Zorg en begeleiding voor de ouders en/of naasten

 

Als ouders te horen krijgen dat hun kind leukemie heeft zal dit eerst een shock veroorzaken. Ouders voelen zich dan vaak verward en kunnen de informatie die ze krijgen niet allemaal in zich opnemen of onthouden. Het is belangrijk dat ouders de juiste voorlichting krijgen en dat alle vragen nogmaals gesteld kunnen worden. Vaak zullen ouders verschillende emoties voelen zoals; ontkenning, woede, schuldgevoel, verdriet, en angst. Dit zijn normale emoties. Veel ouders hebben het gevoel dat ze er alleen voor staan. Het is daarom goed voor hun om met lotgenoten erover te praten.

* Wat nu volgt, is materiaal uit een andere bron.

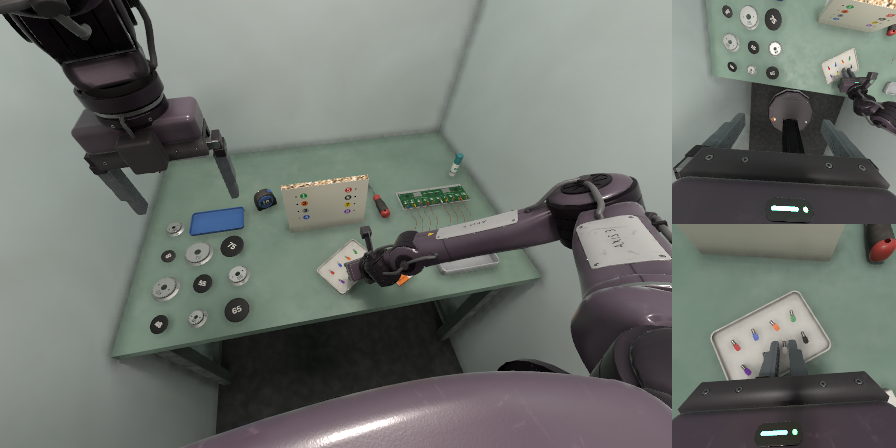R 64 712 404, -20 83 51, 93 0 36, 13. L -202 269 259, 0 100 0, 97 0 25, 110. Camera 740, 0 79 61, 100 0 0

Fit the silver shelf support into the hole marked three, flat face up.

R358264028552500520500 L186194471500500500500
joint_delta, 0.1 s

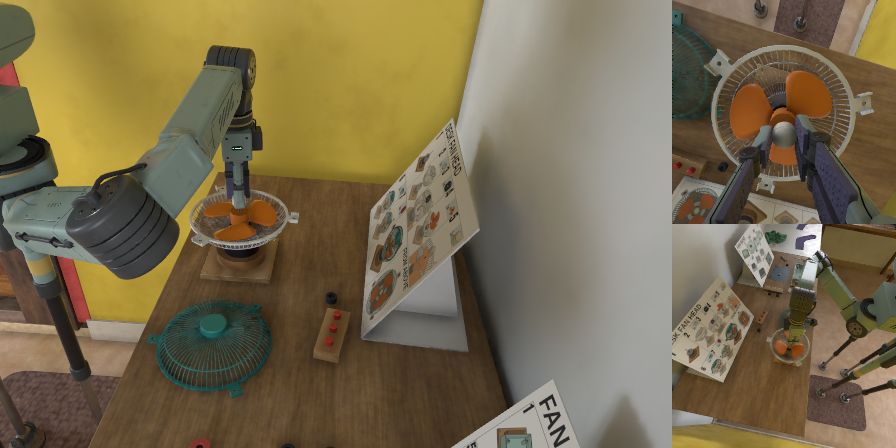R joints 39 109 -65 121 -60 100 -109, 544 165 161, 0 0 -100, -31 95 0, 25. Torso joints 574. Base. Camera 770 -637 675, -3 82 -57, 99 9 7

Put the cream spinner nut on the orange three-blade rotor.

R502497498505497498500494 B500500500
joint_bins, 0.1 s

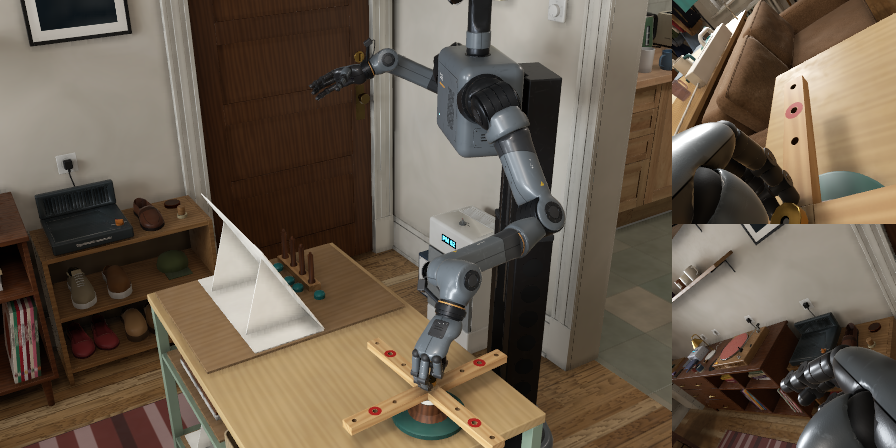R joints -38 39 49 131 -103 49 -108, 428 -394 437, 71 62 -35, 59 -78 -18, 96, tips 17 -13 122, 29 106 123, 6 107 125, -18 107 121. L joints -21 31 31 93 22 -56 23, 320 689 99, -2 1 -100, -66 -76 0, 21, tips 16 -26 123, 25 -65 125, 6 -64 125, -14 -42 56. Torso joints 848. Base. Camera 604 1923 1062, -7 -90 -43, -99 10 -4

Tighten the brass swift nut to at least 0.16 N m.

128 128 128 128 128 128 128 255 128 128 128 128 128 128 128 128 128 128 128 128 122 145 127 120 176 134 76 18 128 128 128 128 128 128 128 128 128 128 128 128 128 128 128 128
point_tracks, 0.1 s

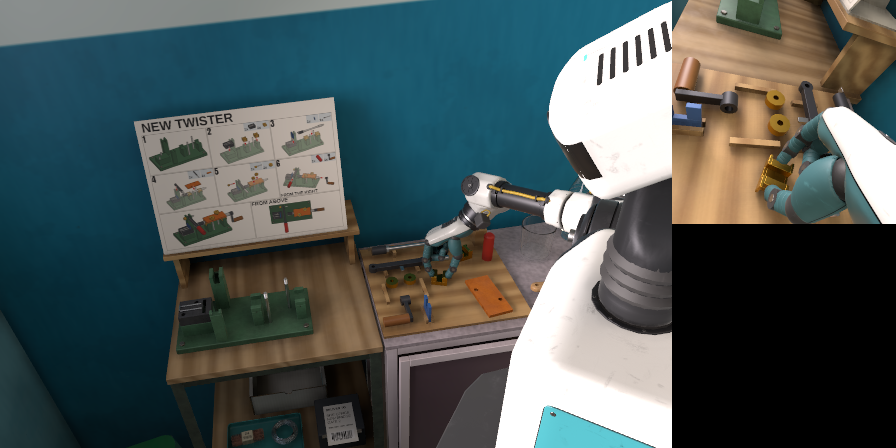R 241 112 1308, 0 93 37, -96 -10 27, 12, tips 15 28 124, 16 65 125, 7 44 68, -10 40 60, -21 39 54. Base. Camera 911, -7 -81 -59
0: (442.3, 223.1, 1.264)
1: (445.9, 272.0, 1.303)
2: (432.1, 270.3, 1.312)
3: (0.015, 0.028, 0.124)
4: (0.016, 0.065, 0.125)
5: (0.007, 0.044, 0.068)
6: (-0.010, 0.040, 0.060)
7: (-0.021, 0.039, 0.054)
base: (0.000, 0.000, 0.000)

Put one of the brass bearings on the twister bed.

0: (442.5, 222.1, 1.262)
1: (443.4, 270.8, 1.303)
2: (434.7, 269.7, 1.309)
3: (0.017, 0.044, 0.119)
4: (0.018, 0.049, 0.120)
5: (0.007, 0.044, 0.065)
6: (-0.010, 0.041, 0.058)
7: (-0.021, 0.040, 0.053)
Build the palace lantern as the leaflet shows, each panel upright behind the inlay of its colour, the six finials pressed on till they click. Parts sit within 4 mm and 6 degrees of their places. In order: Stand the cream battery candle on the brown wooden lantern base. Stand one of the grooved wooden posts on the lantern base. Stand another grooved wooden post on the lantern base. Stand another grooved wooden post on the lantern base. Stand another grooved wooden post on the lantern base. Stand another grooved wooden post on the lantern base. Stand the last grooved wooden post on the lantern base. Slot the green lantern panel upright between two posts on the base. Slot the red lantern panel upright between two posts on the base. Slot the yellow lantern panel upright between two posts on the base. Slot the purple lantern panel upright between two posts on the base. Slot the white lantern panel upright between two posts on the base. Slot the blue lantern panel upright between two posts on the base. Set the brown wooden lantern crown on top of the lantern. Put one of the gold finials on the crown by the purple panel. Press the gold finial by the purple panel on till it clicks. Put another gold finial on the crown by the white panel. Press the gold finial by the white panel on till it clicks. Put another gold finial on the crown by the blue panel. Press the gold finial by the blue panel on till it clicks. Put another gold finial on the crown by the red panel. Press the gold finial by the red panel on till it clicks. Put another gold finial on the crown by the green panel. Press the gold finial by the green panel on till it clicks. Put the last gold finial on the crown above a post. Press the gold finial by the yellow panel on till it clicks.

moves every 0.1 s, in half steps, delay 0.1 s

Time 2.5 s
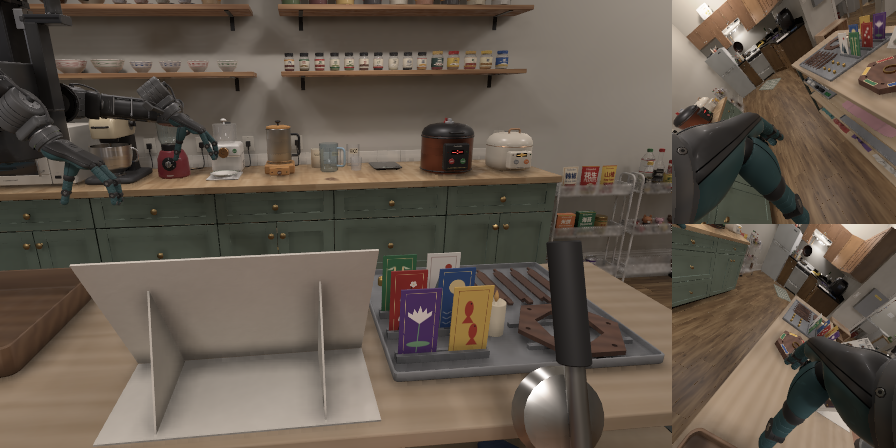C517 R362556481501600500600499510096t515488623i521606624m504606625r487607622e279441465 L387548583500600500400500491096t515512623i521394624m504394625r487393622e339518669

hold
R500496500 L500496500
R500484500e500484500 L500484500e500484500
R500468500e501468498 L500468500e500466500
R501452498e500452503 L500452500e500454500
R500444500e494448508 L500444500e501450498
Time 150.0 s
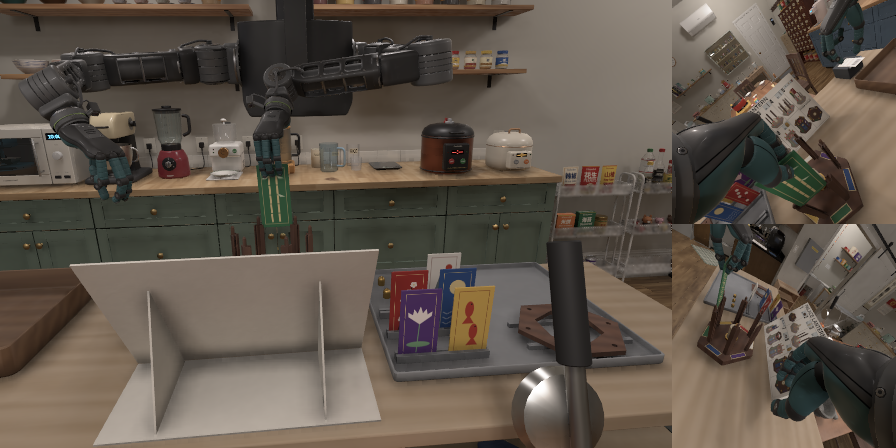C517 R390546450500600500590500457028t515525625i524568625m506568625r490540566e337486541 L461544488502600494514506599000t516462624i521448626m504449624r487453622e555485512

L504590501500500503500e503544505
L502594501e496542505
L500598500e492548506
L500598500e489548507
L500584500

Die hebben hetzelfde meegemaakt of maken dat ook nog steeds mee. 

Hieronder staan 10 regels voor de ouders en/of naasten van kankerpatiënten die ze misschien kunnen helpen.
De 10 naasten regels van kankerpatiënten:
- Een naaste heeft recht op erkenning en begrip.
-  Een naaste heeft recht op medische informatie, uitleg door de behandelend arts en recht op begeleiding van hulp en zorg verleners, ook voor zichzelf.
- Een naaste heeft recht op betaald ziekteverlof als de situatie niet meer dragelijk is, en functioneren op het werk onmogelijk is.
- Een naaste heeft recht op privacy, als hij / zij dat wenst en om met rust gelaten te worden op een moment dat het niet goed uitkomt.
- Een naaste bepaald zelf wanneer zij/hij het nodig vind om uitleg te geven en bepaald ook zelf het moment.
- Een naaste heeft recht op bijstand van hulpverleners en artsen.
- Een naaste heeft recht op een leven na de dood en recht om zijn leven in te delen zoals zij / hij dat wenst.
- Een naaste heeft recht op erkenning op verdriet, huilen, zonder zich daarvoor te moeten schamen.
- Een naaste heeft recht om niet veroordeeld te worden op zijn functioneren ten aanzien van de familie.
- Een naaste heeft onvoorwaardelijk recht op een respectvolle behandeling van, familie, vrienden, artsen en verpleging.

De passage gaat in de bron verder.